Würdigung für ungarischen Hitler-Verbündeten Orbán wagt den Tabubruch

In Ungarn startet der Wahlkampf - und Viktor Orbán fischt am extrem rechten Rand: Der Premier würdigte Miklós Horthy als "Ausnahmestaatsmann". Dabei war Hitlers Verbündeter für schwere Verbrechen mitverantwortlich.

Ungarischer Premier Viktor Orbán
REUTERS

Ungarischer Premier Viktor Orbán


Er war ein erklärter Antisemit und lange Zeit treuer Verbündeter Adolf Hitlers. Er unterzeichnete zahlreiche spezifisch antijüdische Gesetze. Und er war mitverantwortlich für die Deportation von rund 600.000 ungarischen Juden in deutsche Vernichtungslager: der Reichsverweser Miklós Horthy, Ungarns autoritäres Staatsoberhaupt der Zwischenkriegszeit. Ihn offen zu verherrlichen, wagte der ungarische Ministerpräsident Viktor Orbán bisher nicht. Doch dieser Tage nannte er Horthy einen "Ausnahmestaatsmann". Es war kein Ausrutscher: Trotz heftiger Kritik in Ungarn und im Ausland bekräftigte Orbán nun ausdrücklich, dass er an seiner positiven Einschätzung Horthys festhalte.

Der Premier machte die Bemerkung über Horthy Mitte vergangener Woche bei der feierlichen Übergabe eines renovierten historischen Gebäudes in Budapest. In einer Rede würdigte er die Verdienste Horthys und anderer ungarischer Politiker der Zwischenkriegszeit um den Wiederaufbau Ungarns nach dem Ersten Weltkrieg und nach dem Frieden von Trianon (1920). Durch diesen hatte Ungarn zwei Drittel seines Staatsgebiets an seine Nachbarländer verloren.

Trotz des "Schocks von Trianon" habe man "vom Boden aufstehen und ein erfolgreiches Land aufbauen" können, sagte Orbán. Dies sei einigen "Ausnahmestaatsmännern", darunter Miklós Horthy, zu verdanken, die der "Nation gedient und sie angeführt" hätten. Auch Ungarns "trauriges Engagement" im Zweiten Weltkrieg könne Horthys Beurteilung "nicht überschatten", so Orbán.

Adolf Hitler (rechts) im Jahr 1938 mit Miklos Horthy (2. v. l.)
AFP

Adolf Hitler (rechts) im Jahr 1938 mit Miklos Horthy (2. v. l.)

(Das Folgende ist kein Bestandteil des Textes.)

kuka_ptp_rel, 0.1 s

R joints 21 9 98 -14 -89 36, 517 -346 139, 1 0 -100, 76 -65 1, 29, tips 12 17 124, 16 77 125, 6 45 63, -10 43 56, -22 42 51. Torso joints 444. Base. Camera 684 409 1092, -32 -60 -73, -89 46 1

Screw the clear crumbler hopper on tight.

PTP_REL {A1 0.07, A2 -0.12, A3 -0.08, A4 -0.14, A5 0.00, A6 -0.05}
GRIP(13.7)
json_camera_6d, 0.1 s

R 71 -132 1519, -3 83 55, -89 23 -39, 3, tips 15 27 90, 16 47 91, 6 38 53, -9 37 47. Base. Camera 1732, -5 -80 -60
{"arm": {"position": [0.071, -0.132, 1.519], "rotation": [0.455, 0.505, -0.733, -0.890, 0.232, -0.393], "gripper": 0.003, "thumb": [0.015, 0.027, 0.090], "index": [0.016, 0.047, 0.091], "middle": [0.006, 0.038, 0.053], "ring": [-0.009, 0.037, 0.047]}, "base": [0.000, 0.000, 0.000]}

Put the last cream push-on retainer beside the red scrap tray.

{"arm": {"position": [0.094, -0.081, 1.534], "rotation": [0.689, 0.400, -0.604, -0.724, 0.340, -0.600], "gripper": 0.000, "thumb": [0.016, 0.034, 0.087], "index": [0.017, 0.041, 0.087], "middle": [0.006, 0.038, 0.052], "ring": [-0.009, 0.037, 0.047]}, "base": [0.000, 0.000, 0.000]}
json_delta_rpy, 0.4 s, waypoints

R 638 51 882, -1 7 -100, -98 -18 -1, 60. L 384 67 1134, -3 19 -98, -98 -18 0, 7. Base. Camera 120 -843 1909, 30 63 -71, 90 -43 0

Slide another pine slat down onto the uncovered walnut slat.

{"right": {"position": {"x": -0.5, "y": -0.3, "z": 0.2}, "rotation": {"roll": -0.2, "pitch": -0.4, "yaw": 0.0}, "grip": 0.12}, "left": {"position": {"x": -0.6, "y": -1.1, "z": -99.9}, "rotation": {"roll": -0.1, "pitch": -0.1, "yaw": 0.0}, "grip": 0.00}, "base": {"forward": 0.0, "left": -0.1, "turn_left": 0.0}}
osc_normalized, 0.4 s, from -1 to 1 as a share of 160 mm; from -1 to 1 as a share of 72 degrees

Dessen Mitverantwortung am Holocaust erwähnte Orbán nicht. Horthy hatte den Abtransport von ungarischen Juden außerhalb Budapests in deutsche Vernichtungslager gebilligt. Erst als ab Juli 1944 auch die Budapester Juden abtransportiert werden sollten, widersetzte er sich.

Der Verband der jüdischen Gemeinden Ungarns (Mazsihisz) und der Jüdische Weltkongress (WJC) kritisierten Orbáns Bemerkung über Horthy scharf als "Verherrlichung eines Hitler-Verbündeten". "Horthys Verantwortung am Tod von 600.000 ungarischen Juden steht für uns außer Frage", heißt es in einer Stellungnahme von Mazsihisz.

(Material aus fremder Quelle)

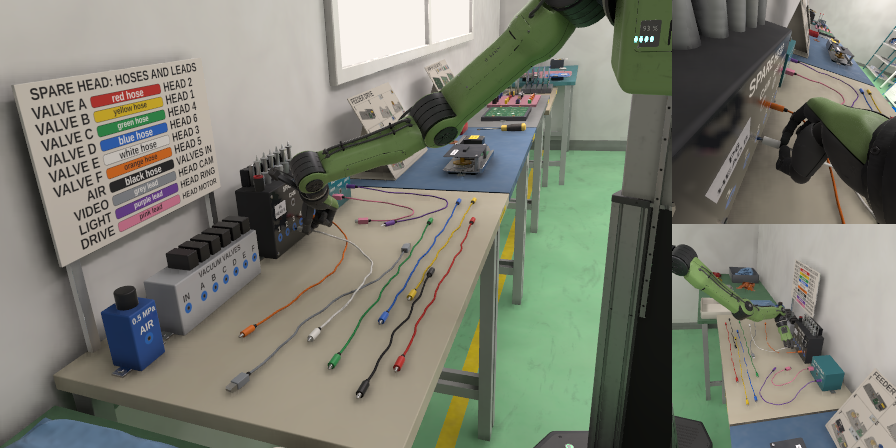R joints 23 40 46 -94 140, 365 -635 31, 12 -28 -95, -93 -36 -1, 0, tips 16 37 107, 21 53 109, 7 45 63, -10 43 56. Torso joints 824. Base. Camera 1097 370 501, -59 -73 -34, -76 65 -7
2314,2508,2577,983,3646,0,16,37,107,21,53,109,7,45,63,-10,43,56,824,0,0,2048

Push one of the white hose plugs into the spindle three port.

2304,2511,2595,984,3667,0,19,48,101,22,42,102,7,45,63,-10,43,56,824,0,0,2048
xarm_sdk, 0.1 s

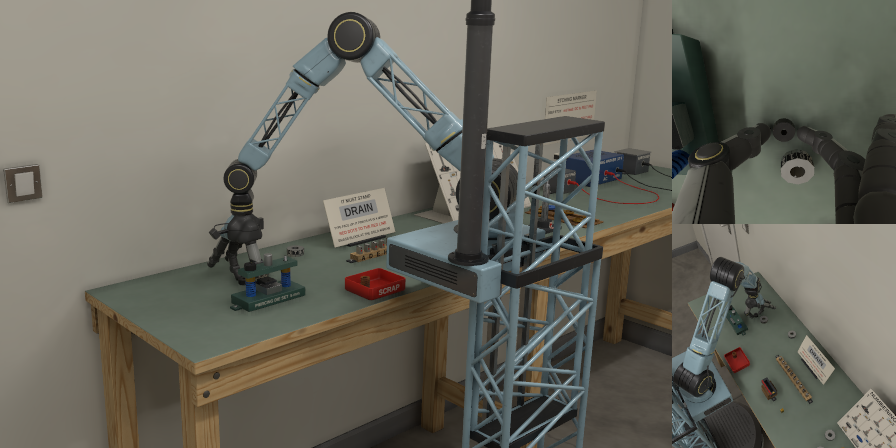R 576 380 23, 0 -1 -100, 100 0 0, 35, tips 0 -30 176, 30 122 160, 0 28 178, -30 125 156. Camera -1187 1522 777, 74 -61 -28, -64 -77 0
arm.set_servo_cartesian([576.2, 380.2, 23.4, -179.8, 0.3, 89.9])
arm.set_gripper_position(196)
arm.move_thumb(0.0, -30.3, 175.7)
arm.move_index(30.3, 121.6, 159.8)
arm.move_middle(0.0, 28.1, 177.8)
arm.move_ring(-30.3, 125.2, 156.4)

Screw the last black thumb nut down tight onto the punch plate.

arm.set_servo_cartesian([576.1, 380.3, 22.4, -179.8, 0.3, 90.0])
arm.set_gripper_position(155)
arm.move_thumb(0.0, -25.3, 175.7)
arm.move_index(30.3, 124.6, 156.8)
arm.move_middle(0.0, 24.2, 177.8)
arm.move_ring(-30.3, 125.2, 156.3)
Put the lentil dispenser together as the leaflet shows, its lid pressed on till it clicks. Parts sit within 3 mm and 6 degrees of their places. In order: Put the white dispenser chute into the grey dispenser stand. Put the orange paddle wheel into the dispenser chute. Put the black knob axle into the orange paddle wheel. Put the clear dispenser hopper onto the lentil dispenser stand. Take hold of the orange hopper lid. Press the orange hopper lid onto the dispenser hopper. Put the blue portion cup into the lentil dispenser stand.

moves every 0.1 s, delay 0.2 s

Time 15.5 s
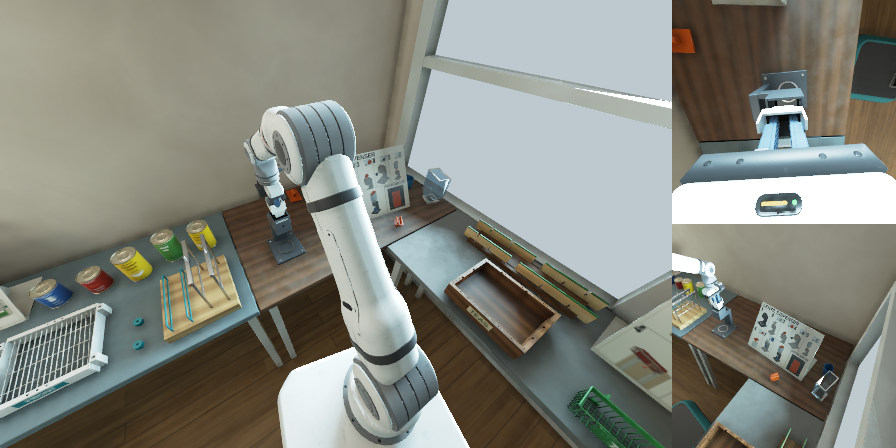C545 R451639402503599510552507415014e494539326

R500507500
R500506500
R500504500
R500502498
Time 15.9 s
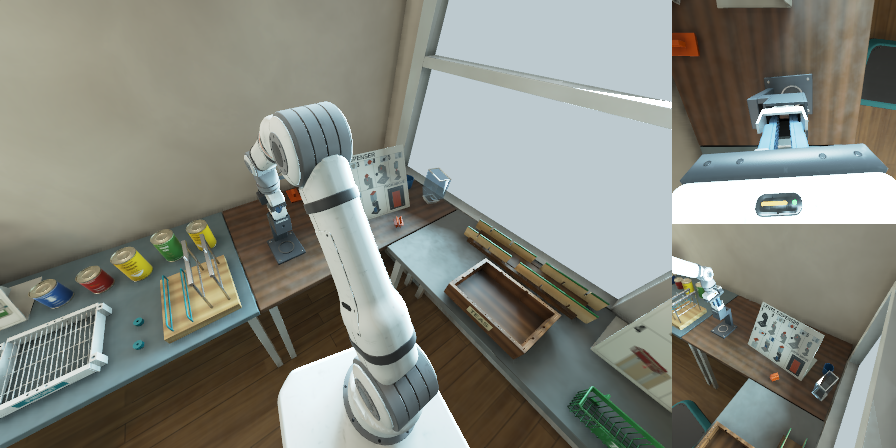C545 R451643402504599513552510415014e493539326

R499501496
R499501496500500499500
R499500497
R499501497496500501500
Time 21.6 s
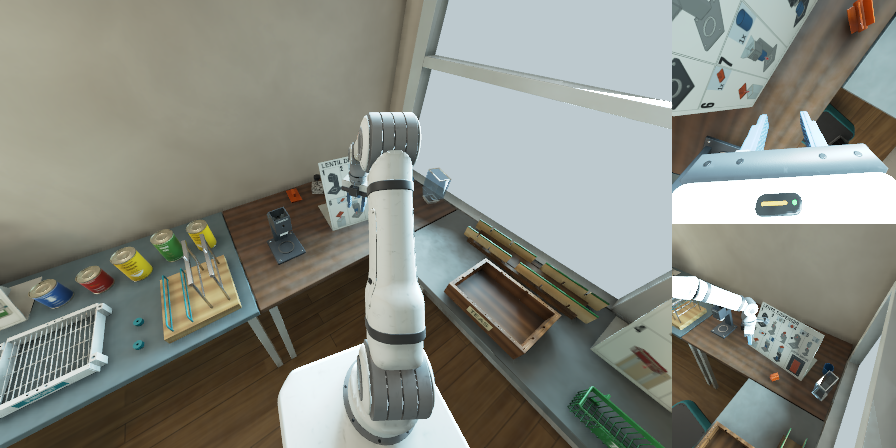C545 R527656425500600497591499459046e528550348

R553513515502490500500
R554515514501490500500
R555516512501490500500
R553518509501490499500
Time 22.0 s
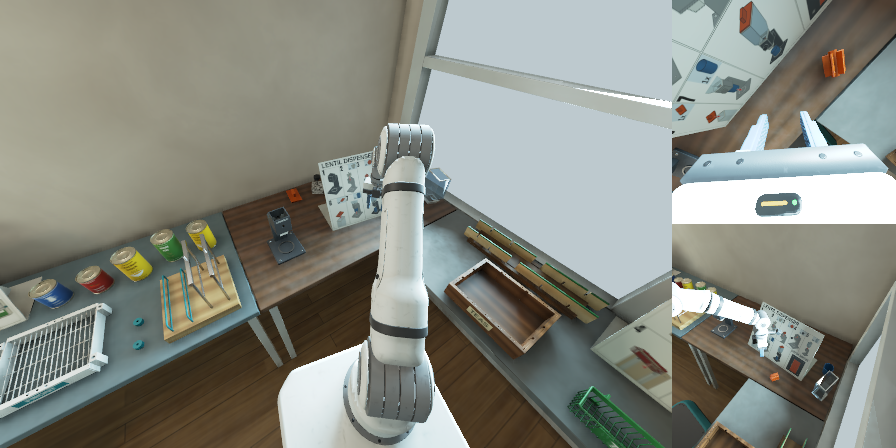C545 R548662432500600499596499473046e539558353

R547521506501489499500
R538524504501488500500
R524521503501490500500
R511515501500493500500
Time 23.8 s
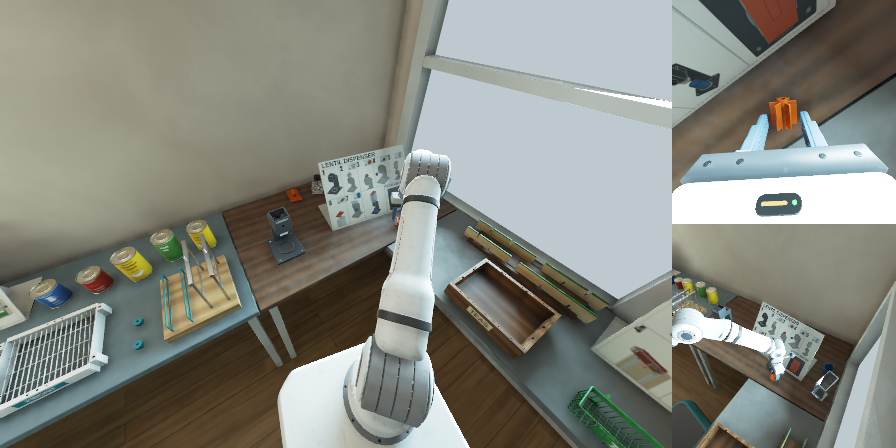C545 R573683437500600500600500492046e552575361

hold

Außerdem sei Horthy für den Tod Zehntausender ungarischer Soldaten verantwortlich, da Ungarn auf seinen Befehl hin am Krieg gegen die Sowjetunion teilgenommen habe. Auf diese Kritik angesprochen sagte Orbán am vergangenen Freitag am Rande des EU-Gipfels: "Ich habe meine Rede auf das Genaueste formuliert und stehe zu jedem ihrer Worte." Auch Orbáns Kanzleiminister János Lázár würdigte Horthy als "großen Patrioten" und als "ehrbaren, durch und durch rechtschaffenen Militär".

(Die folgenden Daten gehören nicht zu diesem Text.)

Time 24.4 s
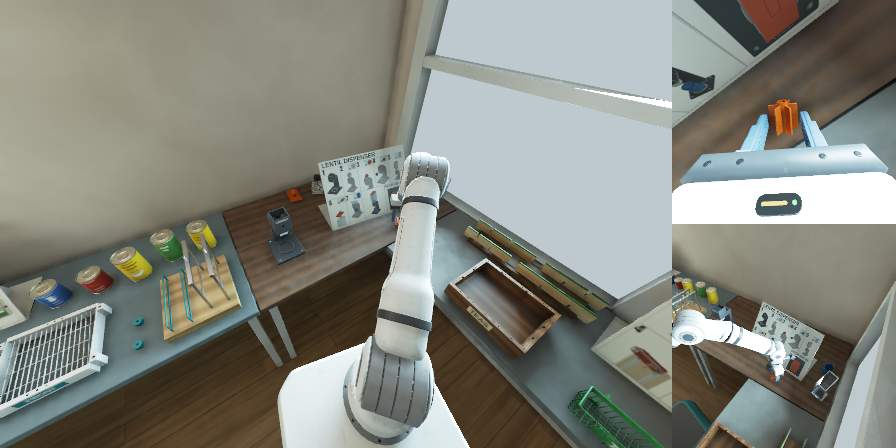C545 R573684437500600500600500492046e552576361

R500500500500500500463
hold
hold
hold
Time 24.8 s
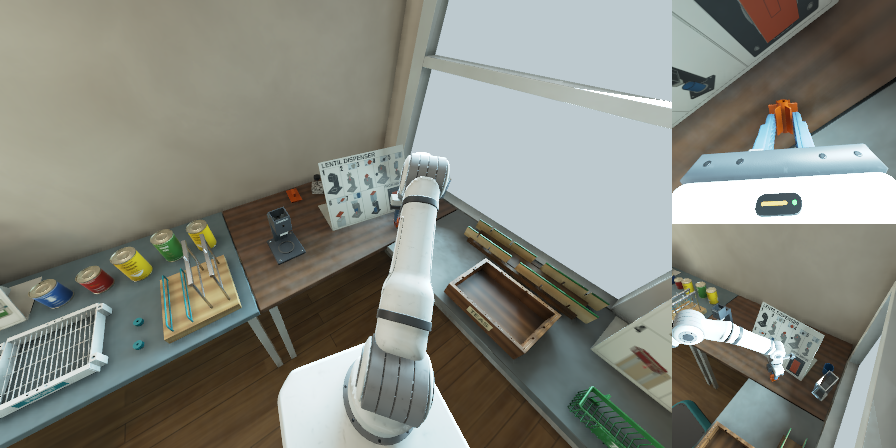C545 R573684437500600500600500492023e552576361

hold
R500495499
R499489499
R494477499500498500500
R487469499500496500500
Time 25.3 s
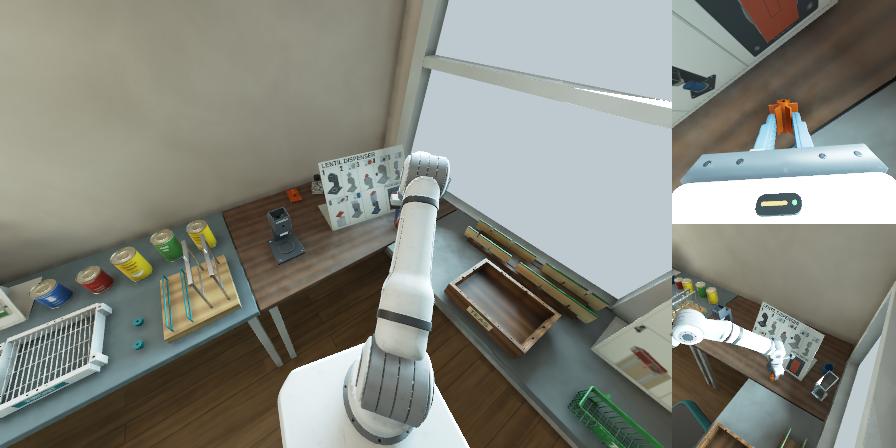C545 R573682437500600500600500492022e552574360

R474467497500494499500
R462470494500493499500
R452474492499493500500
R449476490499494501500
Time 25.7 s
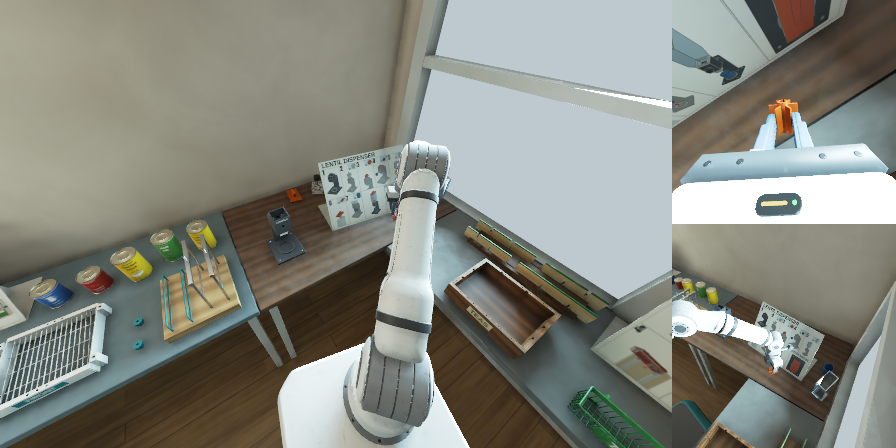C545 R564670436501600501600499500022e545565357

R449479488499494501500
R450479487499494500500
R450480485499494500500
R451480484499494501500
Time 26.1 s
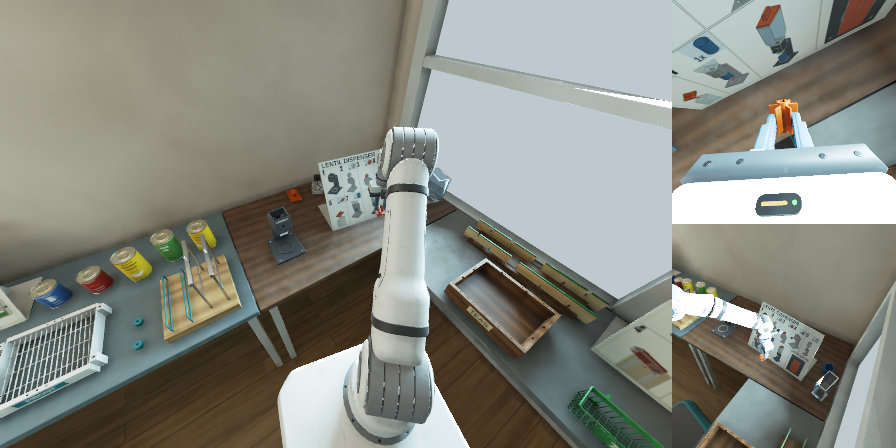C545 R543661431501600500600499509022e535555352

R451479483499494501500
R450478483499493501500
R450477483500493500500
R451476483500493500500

Der Premier wagt ein gefährliches Spiel

Bisher waren es vor allem ungarische Rechtsextreme, die Horthy offen verherrlichten. In Orbáns Regierungspartei Fidesz hingegen blieb das Thema einigen wenigen unmaßgeblichen Politikern vorbehalten, zumeist auf lokaler Ebene. Insgesamt betreibt Fidesz weniger einen Horthy-Kult als vielmehr einen Kult um die Zwischenkriegszeit als glorreiche Epoche, in der die Ungarn beispielhaft zusammengehalten hätten, um die "Tragödie von Trianon" zu verkraften.

Dass Orbán den einstigen ungarischen Reichsverweser nun erstmals als Vorbild würdigt, erklärt der Historiker Krisztián Ungváry, der mehrere grundlegende Werke über die Horthy-Epoche verfasst hat, mit der Vorwahlkampagne für die Parlamentswahl im Frühjahr 2018. "Orbán will seine Wähler bedienen", so Ungváry. "Die Botschaft ist eindeutig: Wir sind brav, wertvoll und unschuldig. Wer diese Aussagen infrage stellt, ist entweder Jude, Agent des Auslands oder Kommunist."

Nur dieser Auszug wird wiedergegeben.